A hipótese em aberto das sanções a Portugal exige um consenso de todo o país para rejeitar a humilhação, defendeu a deputada bloquista Mariana Mortágua.
Foto Paulete Matos

Os ministros das Finanças europeus deram seguimento à recomendação da Comissão que atesta o incumprimento das metas orçamentais em 2015, mantendo aberta a hipótese da aplicação de sanções a Portugal e a Espanha.

Para a deputada Mariana Mortágua, o governo só pode rejeitar as sanções, usando todos os meios ao seu dispor. “O mais importante é que o país se una para conseguir contrariar e impedir esta aplicação de sanções que é injusta e humilhante”, defendeu Mariana Mortágua, lembrando que essa eventual decisão “é discricionária: vários países incumpriram com as regras que Portugal incumpriu e nunca foram sancionados. É um ataque a Portugal, é um ataque às pessoas que sofreram em Portugal, é uma humilhação para o país que nós não podemos aceitar”.

“Não podemos aceitar que depois de quatro anos de experiência radical em Portugal, venha agora a Comissão Europeia sancionar um país que lhe obedeceu cegamente, porque teve um governo que infelizmente não foi capaz de defender os portugueses e as pessoas que vivem neste país”, prosseguiu a deputada do Bloco de Esquerda, acusando a Comissão Europeia de ter perdido a credibilidade e querer agora “usar Portugal apenas para reforçar uma autoridade que está a perder por todas as decisões erradas que tomou no passado e que está a tomar no presente”.

"Sanção zero é uma farsa e uma humilhação ao país"

"Eu penso que acabou o tempo de Portugal ser a cobaia da Comissão Europeia", declarou Mariana Mortágua aos jornalistas.
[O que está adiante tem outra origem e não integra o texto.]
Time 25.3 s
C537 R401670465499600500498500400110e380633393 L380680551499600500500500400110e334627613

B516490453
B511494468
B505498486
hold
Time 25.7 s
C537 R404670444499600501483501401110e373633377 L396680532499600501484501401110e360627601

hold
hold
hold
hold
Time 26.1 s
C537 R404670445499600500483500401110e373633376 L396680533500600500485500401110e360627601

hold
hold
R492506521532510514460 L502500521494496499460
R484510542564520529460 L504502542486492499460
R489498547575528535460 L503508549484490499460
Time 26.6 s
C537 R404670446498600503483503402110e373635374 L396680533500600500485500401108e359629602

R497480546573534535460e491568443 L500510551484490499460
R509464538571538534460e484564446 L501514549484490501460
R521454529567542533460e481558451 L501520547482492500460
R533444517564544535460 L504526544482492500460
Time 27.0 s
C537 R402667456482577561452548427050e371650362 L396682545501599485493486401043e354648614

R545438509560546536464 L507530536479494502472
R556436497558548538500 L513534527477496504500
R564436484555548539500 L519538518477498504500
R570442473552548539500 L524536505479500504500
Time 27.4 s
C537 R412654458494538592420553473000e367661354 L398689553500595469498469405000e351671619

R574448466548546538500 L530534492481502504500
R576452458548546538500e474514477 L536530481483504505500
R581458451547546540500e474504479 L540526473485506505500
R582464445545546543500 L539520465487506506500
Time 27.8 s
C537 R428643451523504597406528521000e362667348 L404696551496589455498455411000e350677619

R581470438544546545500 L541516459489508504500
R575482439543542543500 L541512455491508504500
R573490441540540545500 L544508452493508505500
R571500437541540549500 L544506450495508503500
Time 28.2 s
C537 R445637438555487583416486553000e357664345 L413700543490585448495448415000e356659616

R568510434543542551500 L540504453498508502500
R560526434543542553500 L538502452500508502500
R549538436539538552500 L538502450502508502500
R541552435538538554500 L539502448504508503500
Questionada sobre a hipótese da aplicação de uma “sanção zero”, a deputada respondeu que essa sanção, “embora não tenha efeitos monetários ou pecuniários, é uma humilhação ao país. É a Comissão Europeia a dizer ‘eu estou a sancionar-te apenas para te humilhar’. É uma farsa e é tão inaceitável como qualquer outra forma de sanção”. “Não podemos aceitar a disciplina pela humilhação. Não é assim que a Europa se constrói”, concluiu.

Mariana Mortágua insistiu ainda que o eleitorado deve ser chamado a pronunciar-se em caso de aplicação de sanções. “Se as sanções forem em frente, achamos que é legítimo referendar o mecanismo que está a impor sanções. Se todo o país tem um consenso para rejeitar sanções, então porque é que o país não pode falar sobre o tratado que impõe as sanções?”